Je les arrangeai les unes à la suite des autres, processionnellement, comme une caravane d'hommes et de bêtes en voyage. Il y en avait tant, que le cortège finit par couvrir toute la table, et qu'il ne resta plus de place pour mes petites maisons et mes églises.
Un étonnement croissant se lisait dans les yeux de la petite demoiselle, et, lorsqu'elle put embrasser d'un seul coup d'oeil toute cette richesse et que je lui fis signe que tout cela lui appartenait, elle se mit abattre des mains et à sauter de joie. Cette joie me rendit extrêmement heureux et me fit croire que j'avais fait des choses réellement admirables, puisque j'avais atteint si complètement le but de mes efforts.
J'expliquai longuement à Rose, par toute sorte de mines et de gestes, ce que représentait chacune de mes petites figures. Je poussais les vaches sur la table, je faisais galoper les chevaux, je remplissais l'office du berger rassemblant ses moutons et les ramenant à l'étable, je plaçais les oiseaux les uns après les autres sur le faîte des maisons et le clocher des églises, comme s'ils s'y fussent perchés de leur propre vol.
Rose, ouvrant ses grands yeux bleus, regardait sans rien dire les petites scènes que je jouais devant elle; mais elle semblait ravie d'une joie enfantine. Un sentiment de bonheur infini inondait mon coeur. Mes parents étaient en conversation avec M. et madame Pavelyn, et mes frères et soeurs écoutaient ce qui se disait. Rose et moi nous n'étions occupés que de nous; elle ne prêtait attention qu'à mes figurines et à mes jeux....
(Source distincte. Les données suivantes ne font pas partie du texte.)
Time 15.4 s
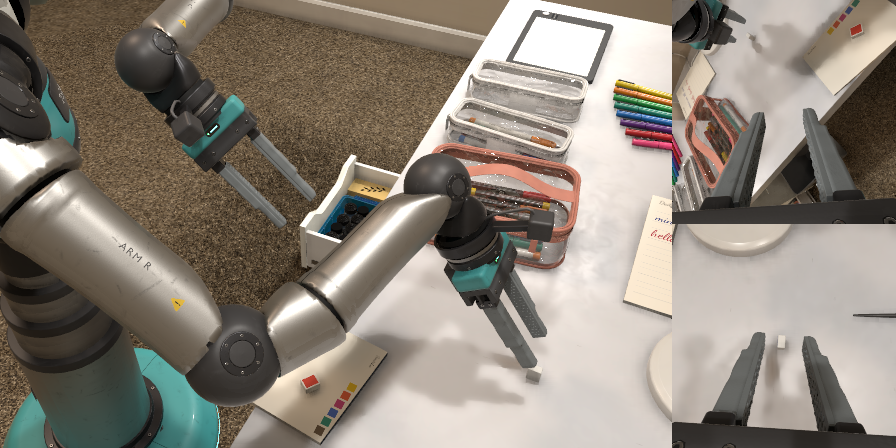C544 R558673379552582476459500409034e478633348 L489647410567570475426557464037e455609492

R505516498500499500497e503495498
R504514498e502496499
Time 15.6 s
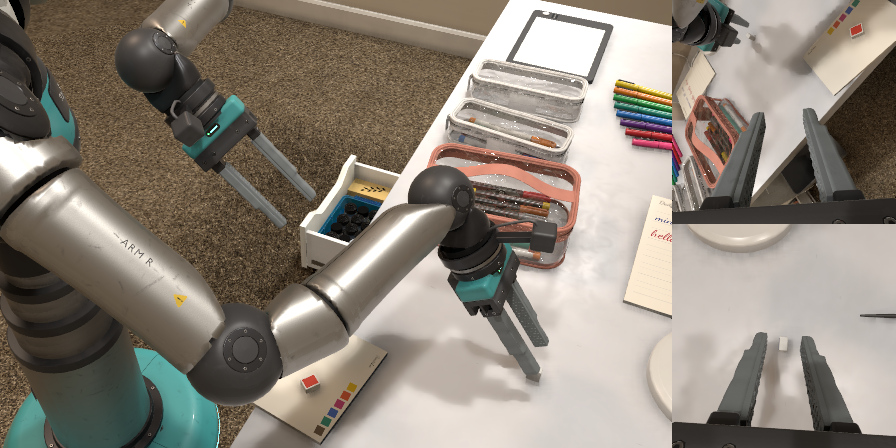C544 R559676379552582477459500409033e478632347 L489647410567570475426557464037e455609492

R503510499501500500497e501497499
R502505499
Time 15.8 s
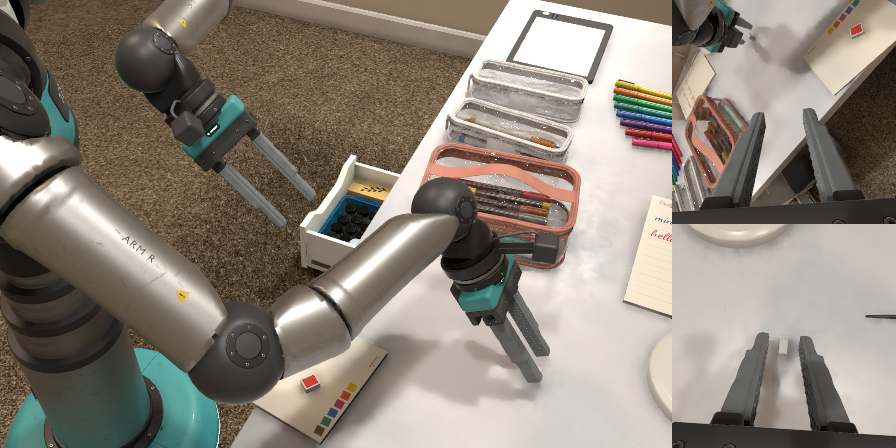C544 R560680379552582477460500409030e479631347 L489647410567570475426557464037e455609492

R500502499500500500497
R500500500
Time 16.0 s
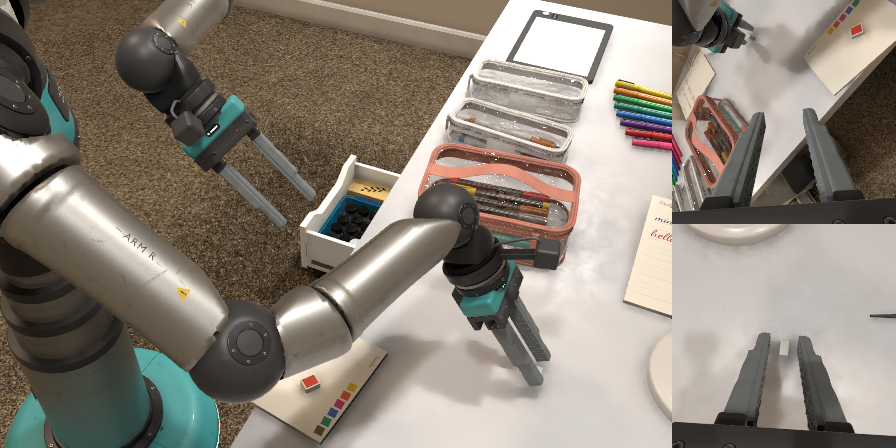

La sueur perlait sur mon front à cause des efforts que je faisais pour lui faire comprendre clairement par signes ce que je voulais exprimer. Je venais de lui montrer un chasseur qui abat un lièvre et le chien qui va chercher le gibier touché. Puis je simulai un combat entre deux soldats en leur faisant pousser leurs grands sabres l'un contre l'autre. Je jouai sans doute cette scène d'une manière très-vive et très-compréhensible, car Rose paraissait émue et effrayée; mais quand l'un de mes soldats fut renversé par son ennemi, et que, dans sa chute, il fit tomber toute une rangée de vaches, de chevaux, et même d'arbres et de liaisons, nous poussâmes tous deux un long éclat de rire, et Rose dansa de plaisir; pour augmenter encore sa joie, je me mis à courir et à sauter autour de la table en poussant des cris sauvages.
Le bruit que nous faisions interrompit la conversation des parents de Rose avec mon père. Ils nous regardèrent un instant avec satisfaction et parurent charmés de voir que leur fille s'amusait si franchement et rougissait de plaisir.
Le monsieur s'approcha de la table, prit çà et là quelques-unes des plus singulières ou peut-être des meilleures petites figures, les examina avec bienveillance et hocha la tête d'un air content; puis il me frappa sur l'épaule en disant:
—As-tu fait tout cela seul? Bravo, mon petit garçon! Ce n'est certes pas très-beau; mais il y a quelque chose; il y a un certain esprit dans ces deux gendarmes qui s'avancent là-bas avec leurs longues jambes. Et que vas-tu faire de toute cette légion d'hommes et de bêtes?
Je montrai du doigt sa fille.
—Tout cela est pour moi, mon père, s'écria Rose. Ah! comme je vais pouvoir jouer! Léon m'apprendra comment ils doivent marcher les uns derrière les autres, chacun à son rang, comme ils sont là maintenant.